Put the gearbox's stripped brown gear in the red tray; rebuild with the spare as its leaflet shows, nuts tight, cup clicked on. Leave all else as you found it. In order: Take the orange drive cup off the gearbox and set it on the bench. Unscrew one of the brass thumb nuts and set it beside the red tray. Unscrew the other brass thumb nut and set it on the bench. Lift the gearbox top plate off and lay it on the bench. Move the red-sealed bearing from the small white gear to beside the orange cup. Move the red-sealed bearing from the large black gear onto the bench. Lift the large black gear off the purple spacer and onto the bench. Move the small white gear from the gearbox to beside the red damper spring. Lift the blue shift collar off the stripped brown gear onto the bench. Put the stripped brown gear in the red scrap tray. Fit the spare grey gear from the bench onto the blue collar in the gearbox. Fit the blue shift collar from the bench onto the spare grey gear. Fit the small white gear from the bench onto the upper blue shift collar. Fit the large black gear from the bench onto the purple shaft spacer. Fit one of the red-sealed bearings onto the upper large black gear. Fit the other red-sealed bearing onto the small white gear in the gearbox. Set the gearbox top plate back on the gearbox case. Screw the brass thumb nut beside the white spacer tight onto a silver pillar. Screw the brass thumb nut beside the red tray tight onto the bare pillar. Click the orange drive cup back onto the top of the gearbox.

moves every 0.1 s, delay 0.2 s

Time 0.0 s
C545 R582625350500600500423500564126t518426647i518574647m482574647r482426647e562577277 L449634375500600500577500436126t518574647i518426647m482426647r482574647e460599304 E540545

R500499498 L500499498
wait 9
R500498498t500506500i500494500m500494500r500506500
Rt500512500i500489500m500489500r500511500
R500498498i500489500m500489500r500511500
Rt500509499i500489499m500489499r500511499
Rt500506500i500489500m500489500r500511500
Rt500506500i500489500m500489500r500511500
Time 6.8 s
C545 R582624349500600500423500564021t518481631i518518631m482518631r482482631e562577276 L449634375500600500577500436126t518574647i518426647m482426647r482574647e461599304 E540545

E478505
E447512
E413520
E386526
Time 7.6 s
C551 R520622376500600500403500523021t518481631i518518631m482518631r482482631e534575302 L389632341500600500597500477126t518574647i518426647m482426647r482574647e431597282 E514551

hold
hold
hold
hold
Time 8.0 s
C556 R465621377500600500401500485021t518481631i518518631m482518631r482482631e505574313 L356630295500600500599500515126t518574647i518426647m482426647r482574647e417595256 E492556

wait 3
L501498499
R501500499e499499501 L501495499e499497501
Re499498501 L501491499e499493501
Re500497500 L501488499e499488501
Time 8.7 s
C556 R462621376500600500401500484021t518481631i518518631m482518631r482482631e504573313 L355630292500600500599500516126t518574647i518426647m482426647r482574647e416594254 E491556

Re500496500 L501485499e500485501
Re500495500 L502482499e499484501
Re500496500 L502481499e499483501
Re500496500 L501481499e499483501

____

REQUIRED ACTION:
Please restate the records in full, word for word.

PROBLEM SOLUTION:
Put the gearbox's stripped brown gear in the red tray; rebuild with the spare as its leaflet shows, nuts tight, cup clicked on. Leave all else as you found it. In order: Take the orange drive cup off the gearbox and set it on the bench. Unscrew one of the brass thumb nuts and set it beside the red tray. Unscrew the other brass thumb nut and set it on the bench. Lift the gearbox top plate off and lay it on the bench. Move the red-sealed bearing from the small white gear to beside the orange cup. Move the red-sealed bearing from the large black gear onto the bench. Lift the large black gear off the purple spacer and onto the bench. Move the small white gear from the gearbox to beside the red damper spring. Lift the blue shift collar off the stripped brown gear onto the bench. Put the stripped brown gear in the red scrap tray. Fit the spare grey gear from the bench onto the blue collar in the gearbox. Fit the blue shift collar from the bench onto the spare grey gear. Fit the small white gear from the bench onto the upper blue shift collar. Fit the large black gear from the bench onto the purple shaft spacer. Fit one of the red-sealed bearings onto the upper large black gear. Fit the other red-sealed bearing onto the small white gear in the gearbox. Set the gearbox top plate back on the gearbox case. Screw the brass thumb nut beside the white spacer tight onto a silver pillar. Screw the brass thumb nut beside the red tray tight onto the bare pillar. Click the orange drive cup back onto the top of the gearbox.

moves every 0.1 s, delay 0.2 s

Time 0.0 s
C545 R582625350500600500423500564126t518426647i518574647m482574647r482426647e562577277 L449634375500600500577500436126t518574647i518426647m482426647r482574647e460599304 E540545

R500499498 L500499498
wait 9
R500498498t500506500i500494500m500494500r500506500
Rt500512500i500489500m500489500r500511500
R500498498i500489500m500489500r500511500
Rt500509499i500489499m500489499r500511499
Rt500506500i500489500m500489500r500511500
Rt500506500i500489500m500489500r500511500
Time 6.8 s
C545 R582624349500600500423500564021t518481631i518518631m482518631r482482631e562577276 L449634375500600500577500436126t518574647i518426647m482426647r482574647e461599304 E540545

E478505
E447512
E413520
E386526
Time 7.6 s
C551 R520622376500600500403500523021t518481631i518518631m482518631r482482631e534575302 L389632341500600500597500477126t518574647i518426647m482426647r482574647e431597282 E514551

hold
hold
hold
hold
Time 8.0 s
C556 R465621377500600500401500485021t518481631i518518631m482518631r482482631e505574313 L356630295500600500599500515126t518574647i518426647m482426647r482574647e417595256 E492556

wait 3
L501498499
R501500499e499499501 L501495499e499497501
Re499498501 L501491499e499493501
Re500497500 L501488499e499488501
Time 8.7 s
C556 R462621376500600500401500484021t518481631i518518631m482518631r482482631e504573313 L355630292500600500599500516126t518574647i518426647m482426647r482574647e416594254 E491556

Re500496500 L501485499e500485501
Re500495500 L502482499e499484501
Re500496500 L502481499e499483501
Re500496500 L501481499e499483501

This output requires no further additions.